As to Dragon Age 2, Kirkwall is interesting, but despite the 10 year time span (though I’m only just starting act two) it fails to be organic. The constant returning back to the overworld map breaks immersion, NPCs fail to have dynamic behavior patterns, and the city’s intriguing political situation fails to show up when simply walking around (in stark contrast to the way BioWare portrayed Orzammar).
Bethesda’s Radiant AI had a fair amount of quirks, and it was blunted so much by bug-quashing that it never lived up to its potential, but the people at least felt alive. One time it took me 45 minutes to complete the rat quest early on in the Fighter’s Guild because Quill-Weave was two-thirds of the way on a business trip to the Imperial City, lol!

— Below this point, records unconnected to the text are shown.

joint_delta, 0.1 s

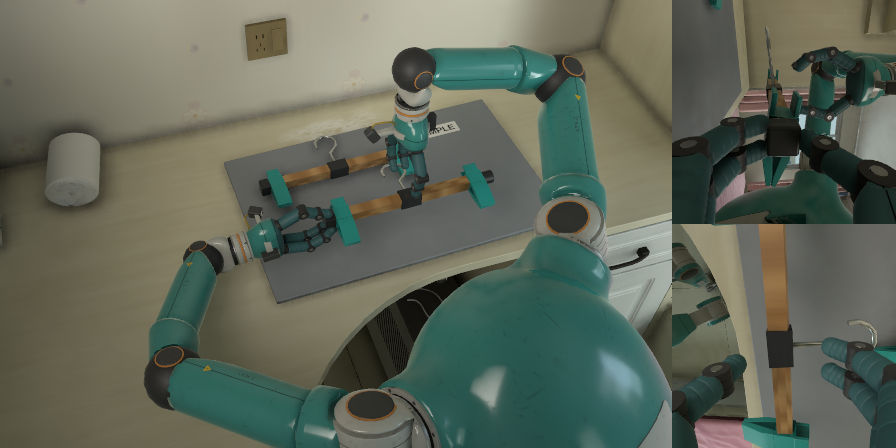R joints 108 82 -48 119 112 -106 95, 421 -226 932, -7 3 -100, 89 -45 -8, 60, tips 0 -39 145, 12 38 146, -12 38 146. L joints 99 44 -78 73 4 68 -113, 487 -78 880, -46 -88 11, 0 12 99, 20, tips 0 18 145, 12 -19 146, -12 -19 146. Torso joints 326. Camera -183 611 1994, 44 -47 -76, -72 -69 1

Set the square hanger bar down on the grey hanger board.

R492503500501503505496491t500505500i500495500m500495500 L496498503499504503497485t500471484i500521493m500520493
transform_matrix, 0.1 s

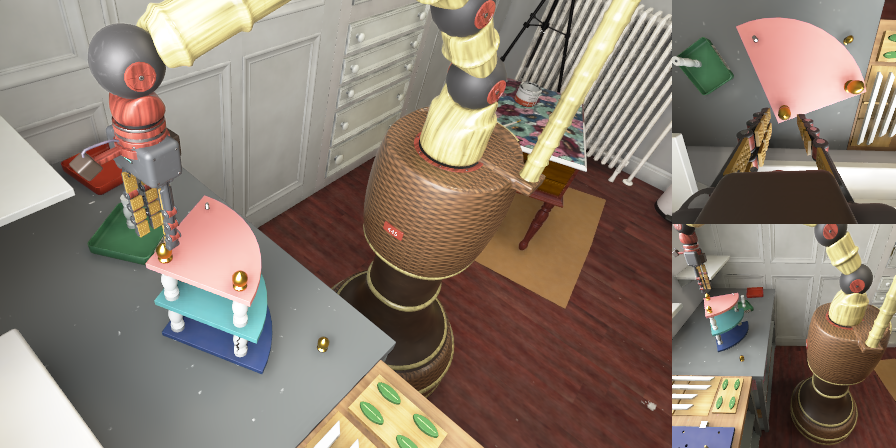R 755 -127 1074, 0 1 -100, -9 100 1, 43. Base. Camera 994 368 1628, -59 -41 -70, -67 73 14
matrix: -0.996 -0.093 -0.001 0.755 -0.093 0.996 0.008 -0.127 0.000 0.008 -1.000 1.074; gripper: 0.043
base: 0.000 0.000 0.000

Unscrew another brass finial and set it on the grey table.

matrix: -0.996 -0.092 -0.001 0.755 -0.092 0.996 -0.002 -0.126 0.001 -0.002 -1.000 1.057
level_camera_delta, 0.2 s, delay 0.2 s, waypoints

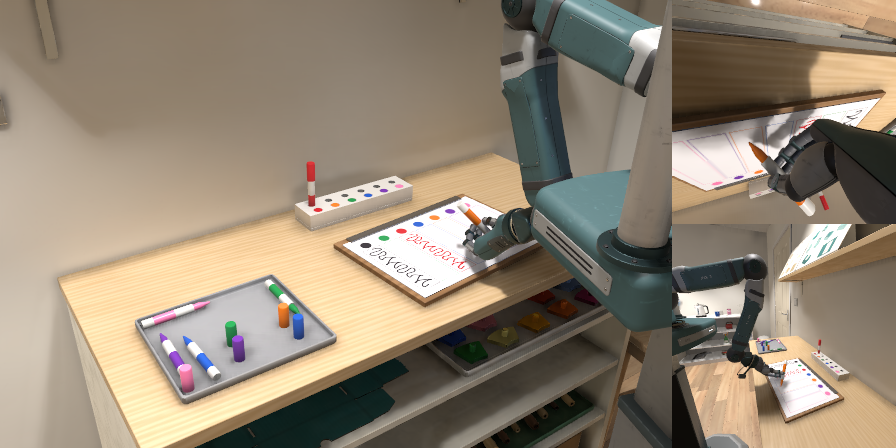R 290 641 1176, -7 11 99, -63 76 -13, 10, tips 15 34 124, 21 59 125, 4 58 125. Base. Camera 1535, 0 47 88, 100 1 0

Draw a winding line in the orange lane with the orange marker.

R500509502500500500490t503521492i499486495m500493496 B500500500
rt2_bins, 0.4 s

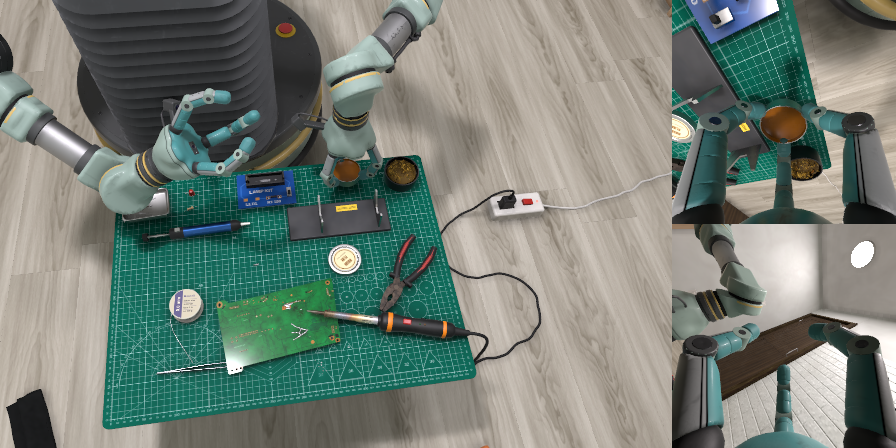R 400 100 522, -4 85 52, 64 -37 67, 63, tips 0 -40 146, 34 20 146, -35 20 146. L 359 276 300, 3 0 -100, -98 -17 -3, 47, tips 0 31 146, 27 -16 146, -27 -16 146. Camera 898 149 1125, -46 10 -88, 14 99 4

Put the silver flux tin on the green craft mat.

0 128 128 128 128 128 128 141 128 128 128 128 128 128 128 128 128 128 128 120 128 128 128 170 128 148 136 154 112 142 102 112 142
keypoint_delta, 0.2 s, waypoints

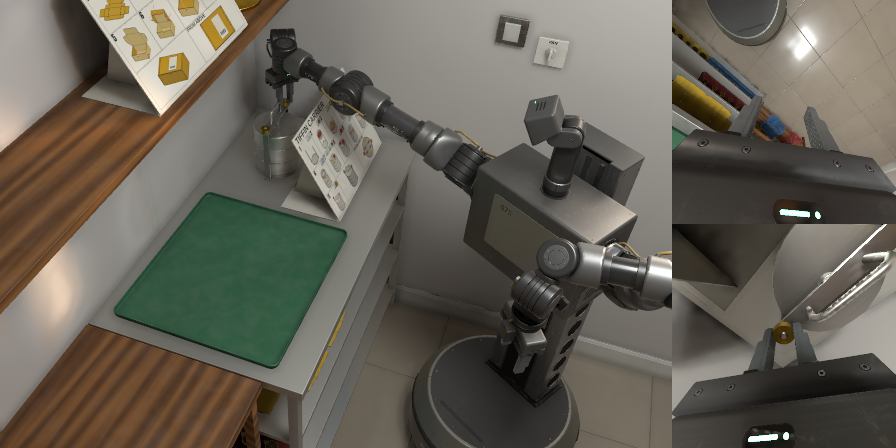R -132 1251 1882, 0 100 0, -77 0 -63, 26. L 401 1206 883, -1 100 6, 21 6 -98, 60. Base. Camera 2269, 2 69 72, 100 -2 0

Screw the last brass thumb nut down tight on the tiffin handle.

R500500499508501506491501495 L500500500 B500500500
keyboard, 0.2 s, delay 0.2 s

I agree on most points. I however liked Unreal, and Unreal Tournament. I like Unreal Tournament 2004 more than UT on most points, mostly because the environments are the same size if not larger, yet the game still has more functionality than UT.
I’m a believer that large areas are far more impressive than highly-detailed small areas. This is one of the reasons I absolutely love Unreal. You walk outside of the ship and the beginning, and it’s like, my god, where am I (birds flying around, hut over there, waterfall in the distance, steep cliff faces).
I’ve recently start playing The Nameless Mod, a total conversion mod for Deus Ex. It reminds me of everything I love about large environments: the exploration, the mystery, the events that can play out when everyone’s not in one room. I mean I’m sure I spent 2-5 hours just in the first part of the game, because although my character wasn’t upgraded/experienced at all, the game let’s you explore and try things anyways.
The lack of large-scale (and the level scaling difficulty) is what ruined Oblivion for me. “Hey look, there’s a shrine right here, a city over there, a cave over there!”. Screw that. I want to bound over landscapes, hearing noises of enemies or peaking over a hill and seeing a campsite with some people walking around. Walk into a city, and there’s buildings everywhere, each one just ripe for the exploration. Oblivion handled cities pretty well, though most of them felt a bit crowded and bland, whereas in Morrowind it looked like the cities were designed to be functional.